寺沢武一さんは「コブラ」で知られる漫画家ですが、生前のセクハラ騒動や死因も話題です。
今回は寺沢武一さんのプロフィールや経歴、世界的に評価されている画力、嫁や子供など結婚歴と家族、晩年や死因など現在についてもまとめました。
この記事の目次
寺沢武一のプロフィール:漫画家で、代表作は「コブラ」「ゴクウ」
生年月日:1955年3月30日
出身地:東京都
所属:寺沢プロダクション
寺沢武一(てらさわぶいち)さんは漫画家で、本名は「寺沢武一(たけいち)」さんといいます。
代表作の「コブラ」は世界中で愛されており、発行部数は5,000万部を突破。
お笑いコンビ「メイプル超合金」のカズレーサーさんは、金髪かつ全身赤色のファッションに身を包んでいますが、これはコブラに憧れて始めたファッションなのだそうです。
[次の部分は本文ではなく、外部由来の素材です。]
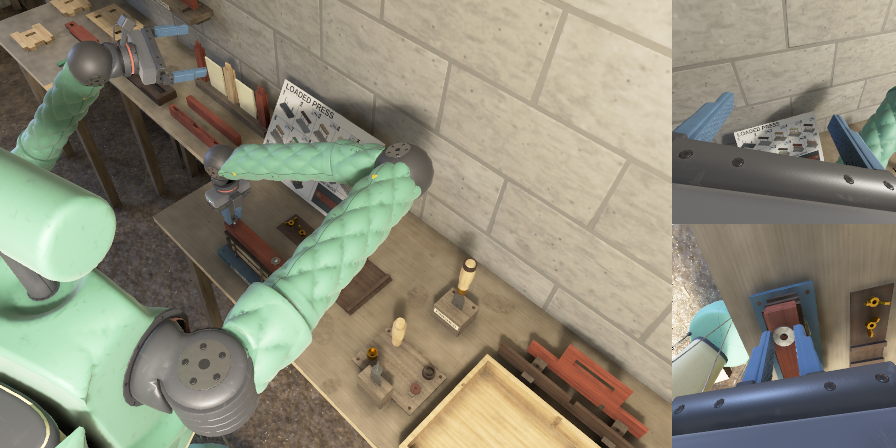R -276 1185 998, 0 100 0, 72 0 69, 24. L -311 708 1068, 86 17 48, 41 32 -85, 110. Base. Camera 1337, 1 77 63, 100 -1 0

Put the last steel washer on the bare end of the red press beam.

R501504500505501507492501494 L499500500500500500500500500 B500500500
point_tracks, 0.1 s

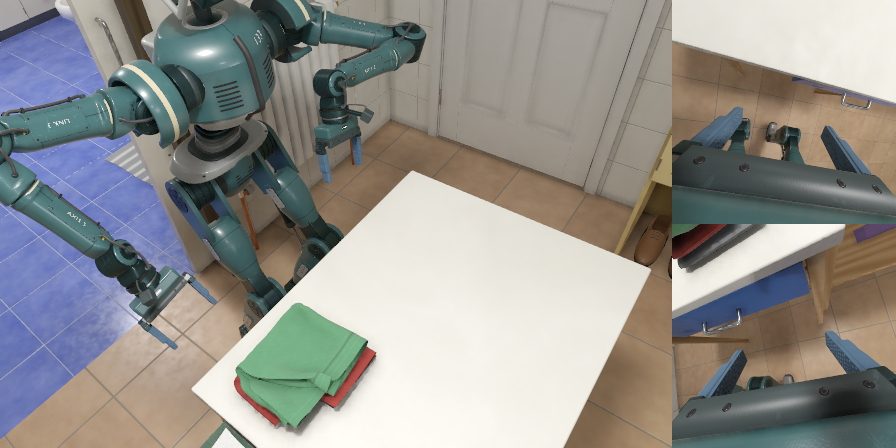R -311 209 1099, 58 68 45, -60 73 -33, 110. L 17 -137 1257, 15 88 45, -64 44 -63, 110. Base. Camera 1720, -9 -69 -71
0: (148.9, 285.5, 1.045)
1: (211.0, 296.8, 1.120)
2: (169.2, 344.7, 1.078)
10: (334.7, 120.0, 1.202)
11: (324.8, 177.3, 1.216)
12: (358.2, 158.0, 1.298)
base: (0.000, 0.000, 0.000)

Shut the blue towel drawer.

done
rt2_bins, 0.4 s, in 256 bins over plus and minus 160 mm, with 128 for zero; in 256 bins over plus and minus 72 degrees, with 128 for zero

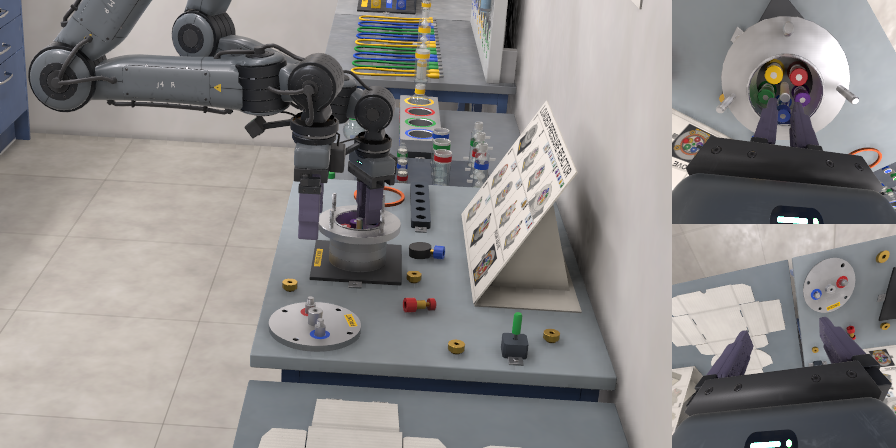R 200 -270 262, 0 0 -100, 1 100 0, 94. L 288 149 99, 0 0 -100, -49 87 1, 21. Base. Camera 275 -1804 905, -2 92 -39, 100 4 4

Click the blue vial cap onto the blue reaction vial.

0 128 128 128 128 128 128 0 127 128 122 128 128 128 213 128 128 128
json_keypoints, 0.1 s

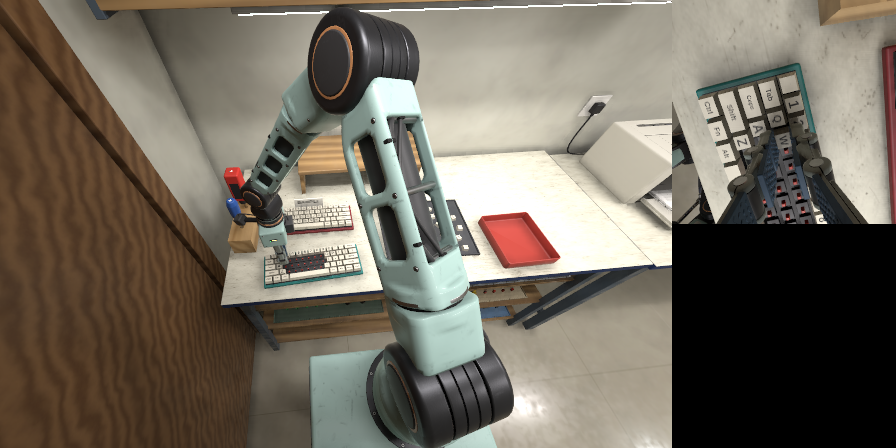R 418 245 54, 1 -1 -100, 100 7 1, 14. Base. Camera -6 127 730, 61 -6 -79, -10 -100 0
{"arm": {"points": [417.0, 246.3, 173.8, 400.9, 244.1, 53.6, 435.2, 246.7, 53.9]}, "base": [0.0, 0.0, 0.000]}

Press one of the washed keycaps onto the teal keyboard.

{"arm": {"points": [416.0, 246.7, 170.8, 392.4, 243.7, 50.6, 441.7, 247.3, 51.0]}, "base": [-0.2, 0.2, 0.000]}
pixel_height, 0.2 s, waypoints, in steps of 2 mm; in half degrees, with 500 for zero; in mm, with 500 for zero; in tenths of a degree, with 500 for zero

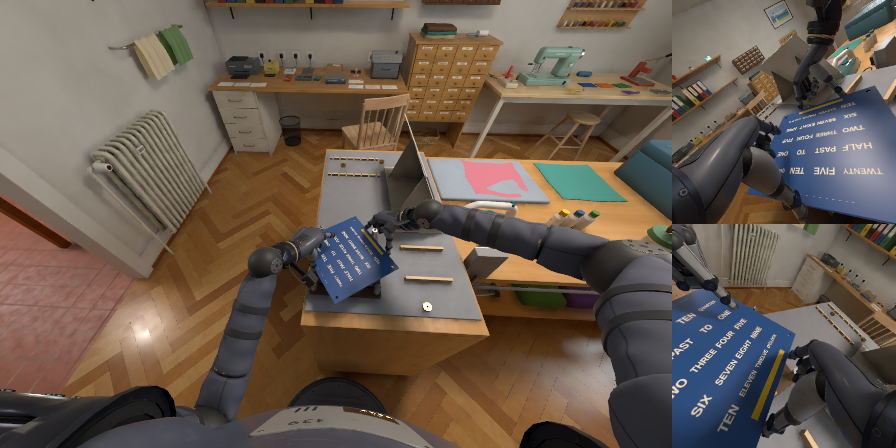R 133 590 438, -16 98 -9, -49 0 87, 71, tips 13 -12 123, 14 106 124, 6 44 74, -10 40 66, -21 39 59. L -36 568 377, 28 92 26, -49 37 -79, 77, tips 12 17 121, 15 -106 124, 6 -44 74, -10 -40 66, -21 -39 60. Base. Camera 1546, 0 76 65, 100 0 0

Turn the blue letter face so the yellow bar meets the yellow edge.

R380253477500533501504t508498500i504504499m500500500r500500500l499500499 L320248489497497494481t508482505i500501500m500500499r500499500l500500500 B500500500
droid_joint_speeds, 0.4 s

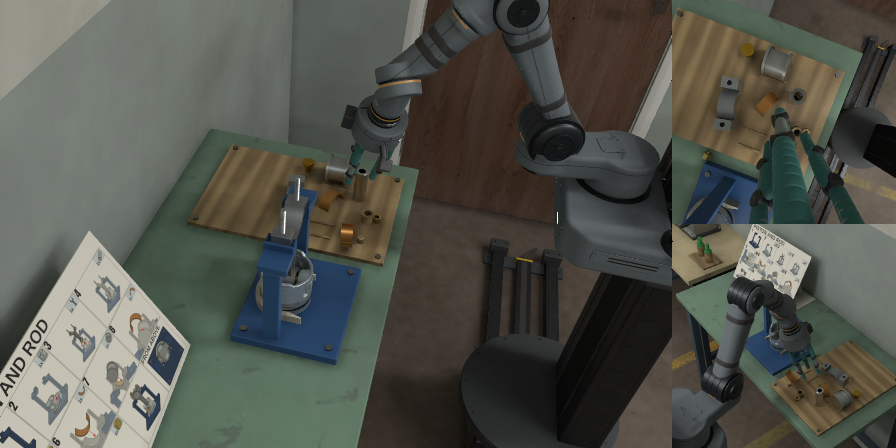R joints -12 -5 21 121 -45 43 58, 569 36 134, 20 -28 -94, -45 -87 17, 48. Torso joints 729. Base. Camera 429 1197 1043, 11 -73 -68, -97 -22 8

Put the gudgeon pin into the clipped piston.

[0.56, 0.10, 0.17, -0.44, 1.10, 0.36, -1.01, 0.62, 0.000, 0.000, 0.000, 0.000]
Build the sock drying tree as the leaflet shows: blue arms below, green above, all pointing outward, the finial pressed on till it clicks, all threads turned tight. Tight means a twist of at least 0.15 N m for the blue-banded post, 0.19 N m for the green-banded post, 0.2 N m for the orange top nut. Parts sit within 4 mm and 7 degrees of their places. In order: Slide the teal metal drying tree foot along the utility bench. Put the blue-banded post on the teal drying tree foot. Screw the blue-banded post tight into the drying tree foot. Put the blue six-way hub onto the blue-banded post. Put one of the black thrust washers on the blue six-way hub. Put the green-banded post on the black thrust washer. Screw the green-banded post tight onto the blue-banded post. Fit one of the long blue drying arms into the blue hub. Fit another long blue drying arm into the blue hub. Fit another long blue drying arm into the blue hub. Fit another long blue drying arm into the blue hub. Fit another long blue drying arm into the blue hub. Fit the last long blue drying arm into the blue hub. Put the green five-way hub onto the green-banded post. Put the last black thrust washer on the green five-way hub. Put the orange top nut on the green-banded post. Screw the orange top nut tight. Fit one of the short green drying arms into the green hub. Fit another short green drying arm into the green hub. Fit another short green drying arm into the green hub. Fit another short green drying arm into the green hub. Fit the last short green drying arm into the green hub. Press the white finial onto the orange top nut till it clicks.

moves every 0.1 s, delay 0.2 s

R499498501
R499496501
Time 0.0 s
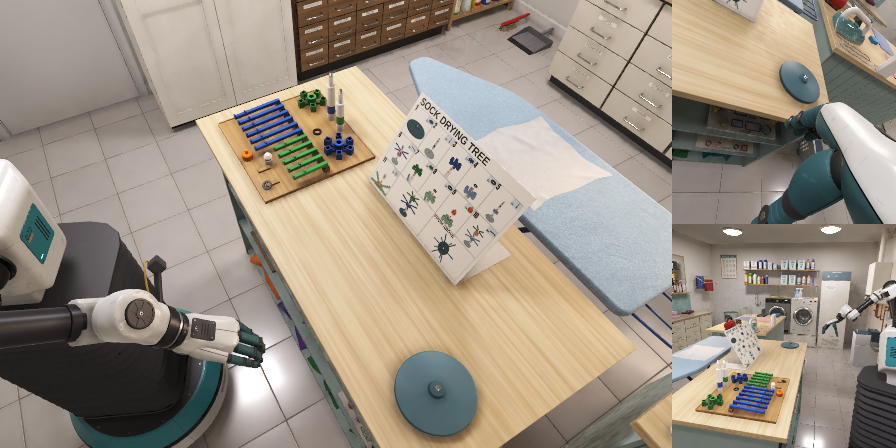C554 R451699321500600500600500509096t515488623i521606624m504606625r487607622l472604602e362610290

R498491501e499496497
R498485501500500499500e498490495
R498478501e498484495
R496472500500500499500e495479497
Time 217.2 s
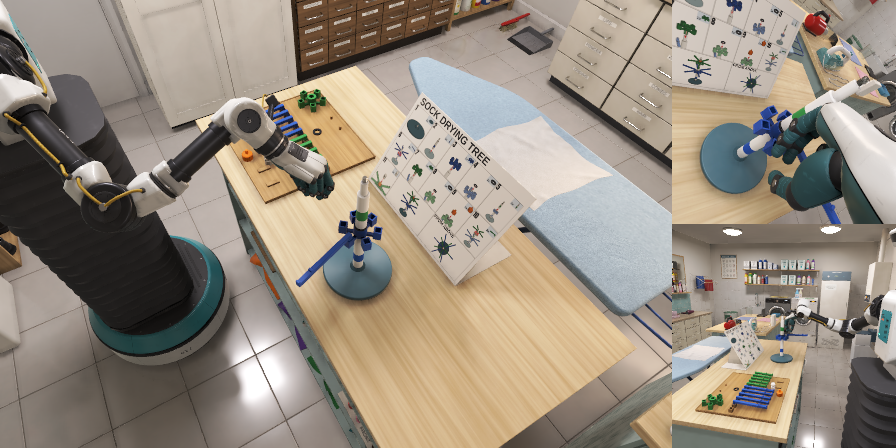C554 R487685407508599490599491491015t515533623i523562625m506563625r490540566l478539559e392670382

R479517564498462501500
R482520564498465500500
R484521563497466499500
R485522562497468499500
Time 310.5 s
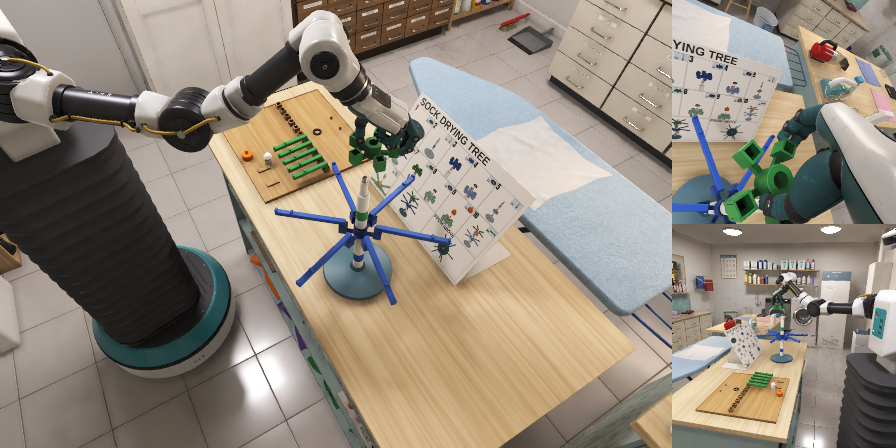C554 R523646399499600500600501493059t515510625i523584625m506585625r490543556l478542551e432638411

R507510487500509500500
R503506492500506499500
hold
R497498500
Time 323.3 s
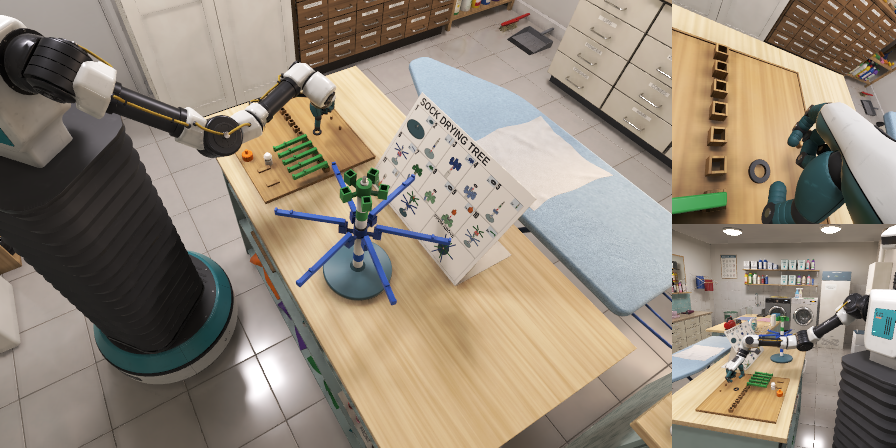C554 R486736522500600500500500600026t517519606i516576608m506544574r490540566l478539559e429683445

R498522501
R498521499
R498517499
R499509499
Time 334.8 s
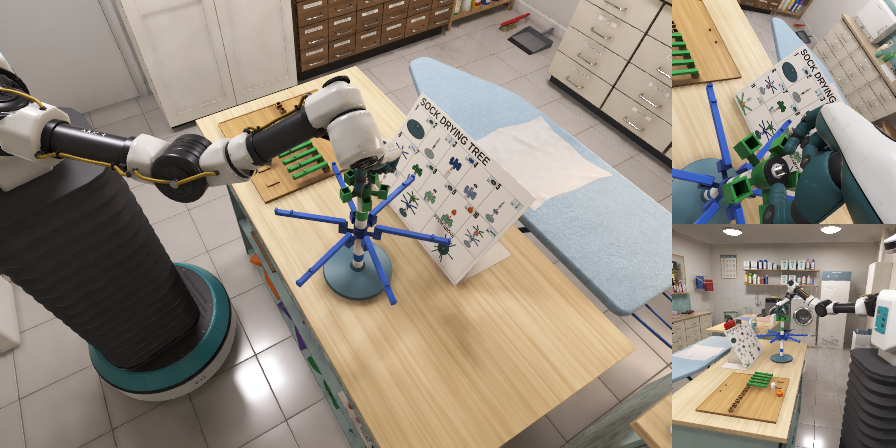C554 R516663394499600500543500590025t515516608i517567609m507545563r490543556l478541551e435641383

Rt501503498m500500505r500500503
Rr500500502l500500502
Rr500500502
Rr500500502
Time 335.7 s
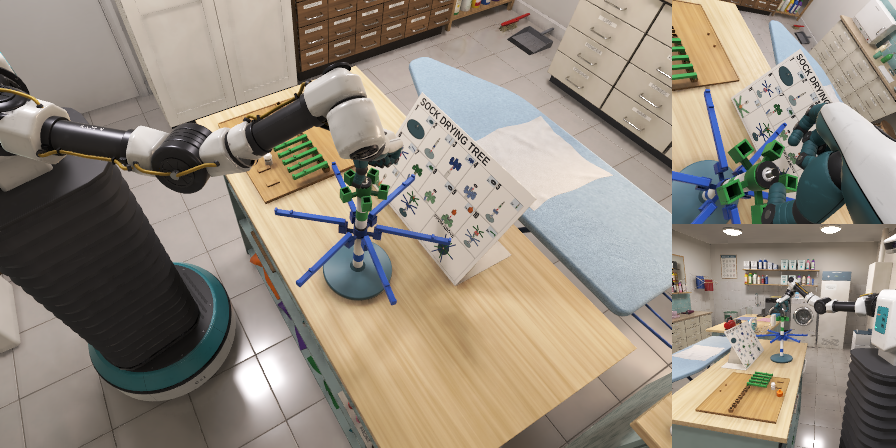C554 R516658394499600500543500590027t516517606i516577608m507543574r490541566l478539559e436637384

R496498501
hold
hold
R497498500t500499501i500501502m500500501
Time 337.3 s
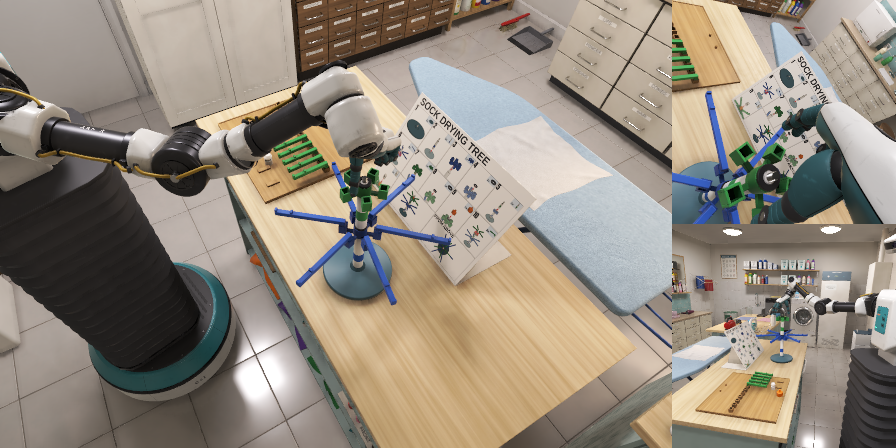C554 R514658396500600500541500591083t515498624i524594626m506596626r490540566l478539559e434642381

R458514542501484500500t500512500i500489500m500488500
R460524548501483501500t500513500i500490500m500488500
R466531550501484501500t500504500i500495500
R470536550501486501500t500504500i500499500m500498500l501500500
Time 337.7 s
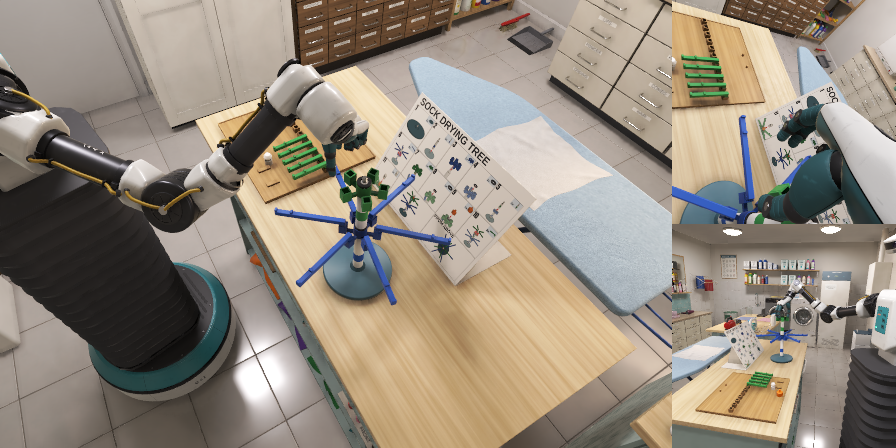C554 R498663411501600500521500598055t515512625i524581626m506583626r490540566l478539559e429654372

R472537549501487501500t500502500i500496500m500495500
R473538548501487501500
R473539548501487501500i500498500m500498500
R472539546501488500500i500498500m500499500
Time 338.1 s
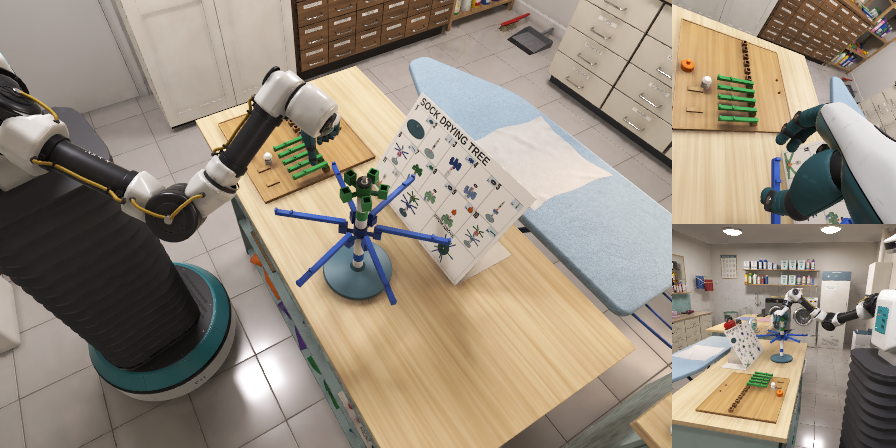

人気漫画「COBRA(コブラ)」の主人公・コブラをイメージしているというカズレーザー。「赤いヒーローって強いし、かっこいいじゃないですか。おれも、かっこよくなりたいっていうのはあるから、赤を着ようと」と現在のファッションに至った経緯を説明した。
寺沢武一の経歴① 手塚プロのアシスタントを経て「コブラ」でデビュー
寺沢武一さんは、1955年に北海道で誕生。北海道立旭川東高等学校を卒業し、医学部進学を目指して浪人生活を送っていたそう。
そんな浪人時代に、「他に仕事がない」という理由で漫画家を志すようになりました。
高校卒業から2年ほど経った1976年に、アシスタントを募集していたアニメ制作会社「手塚プロダクション」に応募。
この時の漫画が漫画家・手塚治虫さんの目にとまり、手塚治虫さんに師事することになります。
それに伴い、寺沢武一さんは北海道から上京し、手塚プロダクションの漫画部スタッフとして勤務していました。
そして1977年、漫画「大地よ、蒼くなれ」が「第13回漫手塚賞」の佳作に。
さらに同年には少年向け漫画誌『週刊少年ジャンプ増刊号』でデビュー。代表作でもある漫画「コブラ」が読み切りとして掲載されました。
その翌年の1978年には『週刊少年ジャンプ』の本誌で「コブラ」の連載がスタート。1985年に連載が終了するまで、7年もの間人気を誇っていました。
また、1982年には「コブラ」が初めてアニメ化され、人気がさらに過熱します。
コブラの連載が終了した1985年には、同誌で新作「BLACK KNIGHT バット」の連載がスタート。
同作では彩色にPCを用いており、作画にデジタルを取り入れた漫画家の先駆け的存在となりました。
寺沢武一の経歴② 「ゴクウ」「NINJAカブト」などを連載
寺沢武一さん1987年に、個人事務所「寺沢プロダクション」を設立。
月刊漫画誌『コミックバーガー(のちの月刊バーズ)』で、新作「ゴクウ」の連載をスタートさせました。
また、『週刊少年ジャンプ』から派生した月刊漫画誌『フレッシュジャンプ』でも、新作「NINJAカブト」の連載をスタート。
1990年には、ジャニーズ事務所所属のアイドルグループ「忍者」の衣装デザインを担当し、デビューシングルのコスチュームを手掛けました。
そして1992年、コミックバーガーで“世界初のフルCG漫画”とされている「武 TAKERU」の連載をスタート。
さらにデジタル漫画家らしく、黎明期の頃よりインターネットの世界にも乗り出しており、1996年にホームページ「Manga Magic Museum」を開設しています。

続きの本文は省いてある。